Welcome to the repository for [pyDWS](https://github.com/ManuelH26/pyDWS), a Python package implementing the two-cell Echo diffusing wave spectroscopy (DWS) scheme.

This package provides:

- A calibration-free method to blend and merge Echo and two-cell DWS data

- Exponential spectrum fitting to enhance data quality, particularly at very short times

- Stable corrections for bead and fluid inertia, significantly improving microrheology data quality at high frequencies

pyDWS is based on:

> **M. Helfer, C. Zhang, and F. Scheffold, "Expanding the reach of diffusing wave spectroscopy and tracer bead microrheology," *arXiv*:2502.14973 (2025), [https://doi.org/10.48550/arXiv.2502.14973](https://doi.org/10.48550/arXiv.2502.14973).**

## Introduction

Diffusing Wave Spectroscopy (DWS) is an extension of standard dynamic light scattering (DLS), applied to soft materials that are turbid or opaque. The propagation of light is modeled using light diffusion, characterized by a light diffusion coefficient that depends on the *transport mean free path* l* of the medium. DWS is highly sensitive to small particle displacements or other local fluctuations in the scattering properties and can
probe subnanometer displacements. Analyzing the motion of beads in a viscoelastic matrix, known as one-bead microrheology, is one of the most common applications of DWS. Despite significant advancements since its invention in 1987, including two-cell and multi-speckle DWS, challenges such as merging single and multi-speckle data and limited accuracy for short correlation times persist.
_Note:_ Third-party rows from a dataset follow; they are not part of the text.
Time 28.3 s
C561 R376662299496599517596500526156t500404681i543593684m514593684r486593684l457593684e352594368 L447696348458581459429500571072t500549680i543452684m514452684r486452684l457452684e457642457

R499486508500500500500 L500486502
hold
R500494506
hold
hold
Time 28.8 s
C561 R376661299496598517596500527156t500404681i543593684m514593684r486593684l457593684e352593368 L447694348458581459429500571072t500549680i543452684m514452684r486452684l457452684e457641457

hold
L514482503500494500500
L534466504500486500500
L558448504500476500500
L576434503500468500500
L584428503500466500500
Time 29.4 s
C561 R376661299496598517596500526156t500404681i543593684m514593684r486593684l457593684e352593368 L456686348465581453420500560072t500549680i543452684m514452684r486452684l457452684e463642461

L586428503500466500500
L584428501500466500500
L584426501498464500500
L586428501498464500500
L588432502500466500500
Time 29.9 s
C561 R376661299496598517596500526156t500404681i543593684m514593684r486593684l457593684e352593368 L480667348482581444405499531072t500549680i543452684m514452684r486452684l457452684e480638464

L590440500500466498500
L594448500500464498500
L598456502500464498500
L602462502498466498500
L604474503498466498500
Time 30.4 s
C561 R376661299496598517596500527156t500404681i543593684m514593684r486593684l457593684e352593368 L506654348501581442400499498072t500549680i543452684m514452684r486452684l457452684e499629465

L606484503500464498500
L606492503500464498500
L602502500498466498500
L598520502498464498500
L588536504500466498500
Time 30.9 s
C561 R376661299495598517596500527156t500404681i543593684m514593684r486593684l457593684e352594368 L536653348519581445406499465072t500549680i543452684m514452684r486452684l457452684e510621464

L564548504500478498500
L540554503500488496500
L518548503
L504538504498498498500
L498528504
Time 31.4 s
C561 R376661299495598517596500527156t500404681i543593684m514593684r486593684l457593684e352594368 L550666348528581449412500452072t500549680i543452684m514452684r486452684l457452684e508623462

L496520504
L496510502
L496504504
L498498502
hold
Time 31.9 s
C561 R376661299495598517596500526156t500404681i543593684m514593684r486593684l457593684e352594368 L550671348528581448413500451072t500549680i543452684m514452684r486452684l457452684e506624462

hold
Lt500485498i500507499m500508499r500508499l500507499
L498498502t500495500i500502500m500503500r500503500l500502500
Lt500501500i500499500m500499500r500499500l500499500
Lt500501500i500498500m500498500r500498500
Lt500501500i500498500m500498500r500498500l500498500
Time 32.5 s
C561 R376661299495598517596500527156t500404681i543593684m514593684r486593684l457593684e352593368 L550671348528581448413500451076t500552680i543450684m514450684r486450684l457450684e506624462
With this package, we address these key challenges in the implementation of the two-cell Echo DWS measurement scheme and propose two major improvements.

First, we introduce a calibration-free method to blend and merge Echo and two-cell DWS measurements.
Second, we show that an unbiased fit of the intensity correlation function (ICF) at short times significantly improves data quality in this regime.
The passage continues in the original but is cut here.